Es en este punto donde meto la nariz en mi colección de recetarios para resolver el enigma.  En El Cocinero Puertorriqueño de 1859, solo aparece una que utiliza el jengibre: pastel frío de pescado para el que la criatura se cuece en “aceite, perejil, dos cebollas, cuatro dientes de ajos picados, un pimiento, el zumo de un limón, ocho granos de pimienta molida, un poquito de azafrán, dos clavillos de especia y un poco de jengibre” y luego se vuelca sobre una lámina de masa que va al horno. Claro, que el cocinero no representa la cocina tradicional nuestra, sino una proyección de la elite criolla de lo que debe ser la buena mesa.  Existen referencias a una bebida llamada agualoja en ese mismo siglo, que se preparaba con jengibre, canela, melao y ron para estimular a los esclavos en las plantaciones cañeras. Por lo que estimo que su cultivo, aunque limitado, se mantuvo entre las comunidades pobres con diversos fines.  De hecho, ya desde su época dorada, el mismo Cumberland comenta acerca de la preferencia del campesinado pobre hacia su cultivo por lo asequible y poco laborioso.
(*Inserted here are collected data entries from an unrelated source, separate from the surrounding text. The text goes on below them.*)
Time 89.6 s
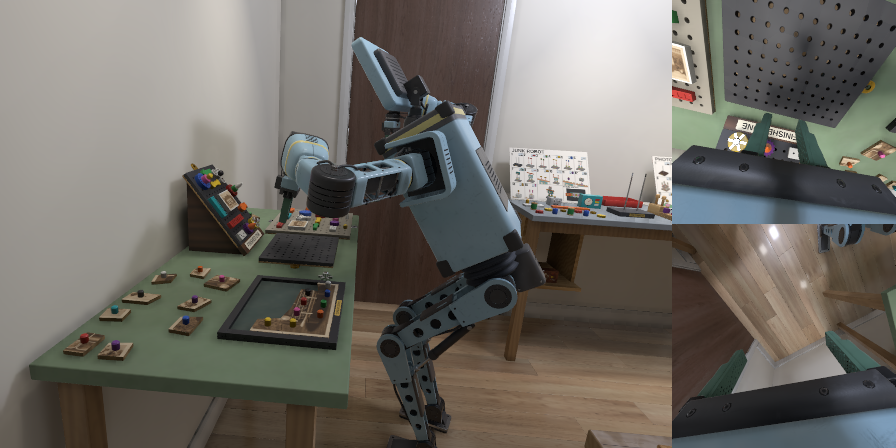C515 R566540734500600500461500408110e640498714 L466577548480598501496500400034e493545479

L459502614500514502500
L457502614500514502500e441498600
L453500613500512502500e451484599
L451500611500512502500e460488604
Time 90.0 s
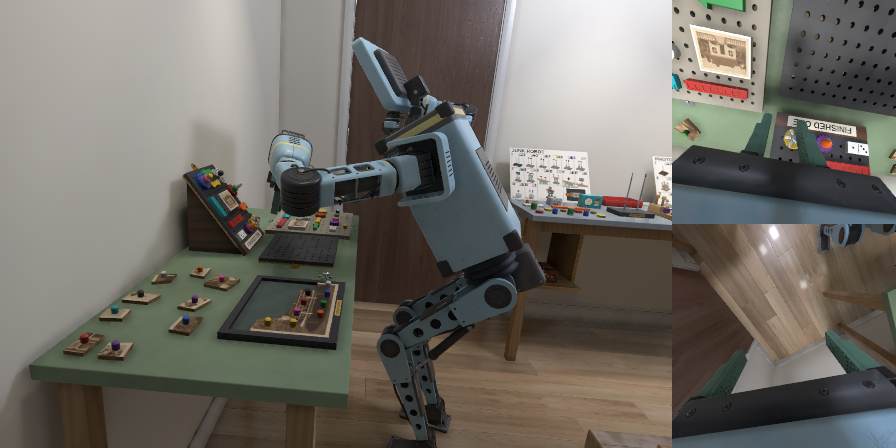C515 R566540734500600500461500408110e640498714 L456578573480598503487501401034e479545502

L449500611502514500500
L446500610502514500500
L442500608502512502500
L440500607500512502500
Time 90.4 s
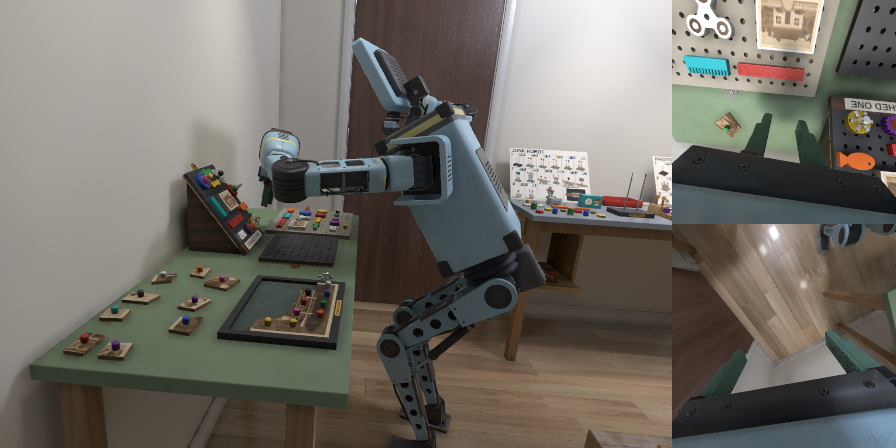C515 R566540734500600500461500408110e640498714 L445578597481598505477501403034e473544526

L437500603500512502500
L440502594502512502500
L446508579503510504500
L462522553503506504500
Con el cambio de régimen colonial  comienzan a asentarse en la isla comunidades de norteamericanos que traen sus recetas tradicionales de la mano de las esposas de los funcionaros y empresarios. Las mismas están recogidas en el Portorican Cookbook de 1909, en el que aparece la receta de los gingrer bread snaps.  Mientras tanto, en nuestra verdadera y no documentada cocina, se mezclaba desde siempre el rizoma en preparaciones dulces que en su mayoría eran confeccionadas con algún tubérculo como base:  barras de malanga y coco, batata y calabaza, yuca y coco.  La mayoría de ellos, ya desaparecidos entrando en los ochentas.  Llegando a  los paradigmáticos Cocina Criolla de Cabanillas y Cocine a Gusto de Aboy de Valldejuli de los cincuentas, aparece el jengibre en varias preparaciones; pero, cónsono con el recetario oral, siempre en dulces.
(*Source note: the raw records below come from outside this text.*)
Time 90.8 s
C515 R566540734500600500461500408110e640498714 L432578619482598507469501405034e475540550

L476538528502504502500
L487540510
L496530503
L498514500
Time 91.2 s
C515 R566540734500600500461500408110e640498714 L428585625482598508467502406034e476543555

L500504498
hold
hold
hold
Por el contrario, las preparaciones con piña  en todos nuestros recetarios resultan mas abundantes y versátiles, tomando rol protagónico tanto en platos fuertes, guarniciones y ensaladas como en los ya esperados postres y bebidas. Escasas o nulas son, por su parte, las que combinen estos dos productos que a mi juicio, deberían andar juntos con mayor frecuencia.
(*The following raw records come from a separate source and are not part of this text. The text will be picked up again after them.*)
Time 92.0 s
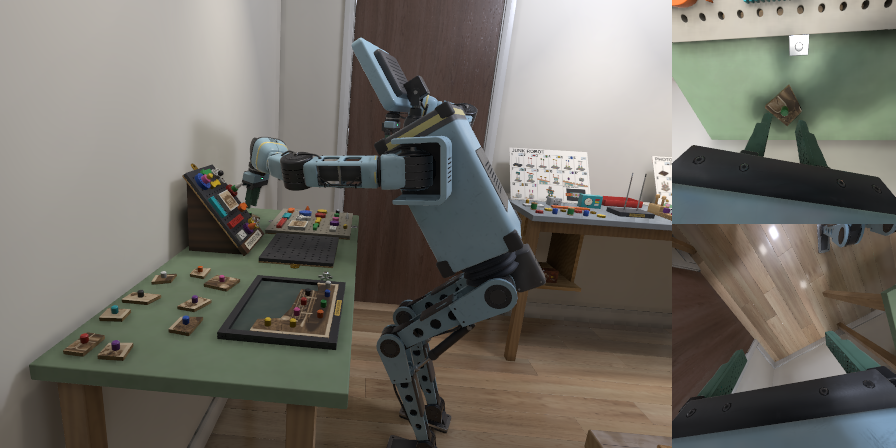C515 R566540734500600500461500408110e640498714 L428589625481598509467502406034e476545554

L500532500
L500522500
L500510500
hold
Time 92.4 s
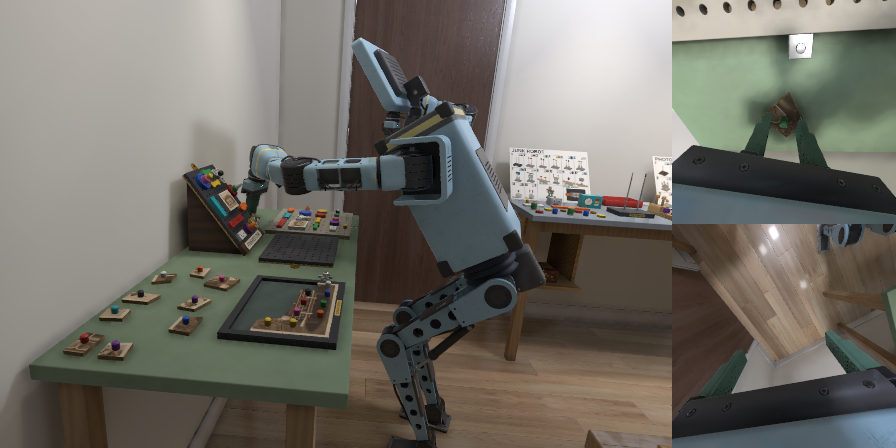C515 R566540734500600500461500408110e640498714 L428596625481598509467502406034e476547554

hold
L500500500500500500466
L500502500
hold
Todo este berenjenal  de datos, memorias y anécdotas para regresar a la química de los olores. No puedo evitarlo; no sé si cocino porque investigo o investigo porque cocino.  El caso es que ambos productos: jengibre y piña suelen quedar tan bien juntos porque comparten dos terpenos importantes: linalol y geraniol.  En el caso de mi shot, le sorprenderá saber que cuando consulté una pagina que se dedica virtualmente a reconocer los maridajes de miles de alimentos, la piña es una pareja perfecta para combinar el jengibre, precisamente por las moléculas químicas que comparten.   Y con la memoria olfativa todavía colgando de la garganta,  se me agua la boca y se me prende el bombillo: hacerle honor a la única receta que exige jengibre, ese rizoma que pudo habernos sacado de la pobreza colonial, en el Cocinero Puertorriqueño del 1859. Y es que por eso amo la cocina: porque no es solo un par de ingredientes dentro de una cazuela, también es un salón de historia, un laboratorio de química, un álbum multisensorial de memorias o una lección de nuestra humanidad; como esa que extraigo del mito de Aristófanes; que cuando los humanos, perfectamente redondos y duplicados en si mismos, se revelaron contra el Olimpo,  Zeus decidió separarlos. Sin embargo, ordenó a Apolo que les girara la cabeza hacia el lado en donde había quedado la fisura para que nunca olvidaran su fragilidad. Allí Apolo estiró la piel y la ató a la altura del vientre: corazón y estómago: nuestro punto débil.

 

Pescado marinado en piña y jengibre sobre corona dorada de piña

y puré de malanga, batata y coco.

 

4 filetes de pescado de su preferencia

Una piña fresca de tamaño pequeña, limpia y cortada en rodajas

2 cucharadas de aceite de sésamo

Un manojito de cilantrillo,

3 cebollines

1/4 de cebolla mediana,  blanca o lila, picada en cubitos pequeños

3 dientes de ajos

Un  pimiento rojo o amarillo, picado en cubitos.

Un limón

10 granos de pimienta

8 clavos de olor

4 estrellas de anís

1/4 cucharada de hinojo

Una rama de canela o 1/2 cucharada de canela en polvo

Dos dedos de jengibre

Sal a gusto

 

Para el puré

3/4 libra de malanga o yautia

3/4 libra de batata blanca

2 tazas de leche de coco o una lata

1/4 barra de mantequilla de buena calidad

2 dientes de ajo

Nuez moscada

Un pedacito de jengibre como de dos pulgadas

Ralladura de medio limón

Sal y pimienta

Dos cebollines picaditos

 

Para el aceite verde de orégano brujo y cilantrillo

6 a 8 hojas de oregano brujo

Un manojito de cilantrillo

Media taza de aceite de oliva

Un diente de ajo

Jugo del medio limón rallado

Sal

Pimienta

 

Marinar el pescado:

Coloque en un mortero o molinillo las especias: clavos, pimienta, anís y canela y pulverice.  En una licuadora coloque una cuarta parte de la piña junto con el ajo, el aceite de sésamo, la sal, hinojo, la ralladura de medio limón, las especias pulverizadas y el jengibre y muela bien. Repase la sal . Corte el cilantrillo en pedazos grandes.  Ponga en una bolsa sellada  las porciones de pescado, el cilantrillo, la mitad de los cubitos de pimiento y cebolla, el marinado;  distribuya todo muy bien asegurándose de que todas las porciones estén saturadas del aliño.  Lleve a nevera por espacio de 5 horas o hasta el próximo día.

Preparar el aceite verde.

Muela el aceite junto con las hierbas, el ajo, el jugo de medio limón; sazone con sal y pimienta al gusto. Vierta el aceite en un envase para aderezos y guarde en la nevera.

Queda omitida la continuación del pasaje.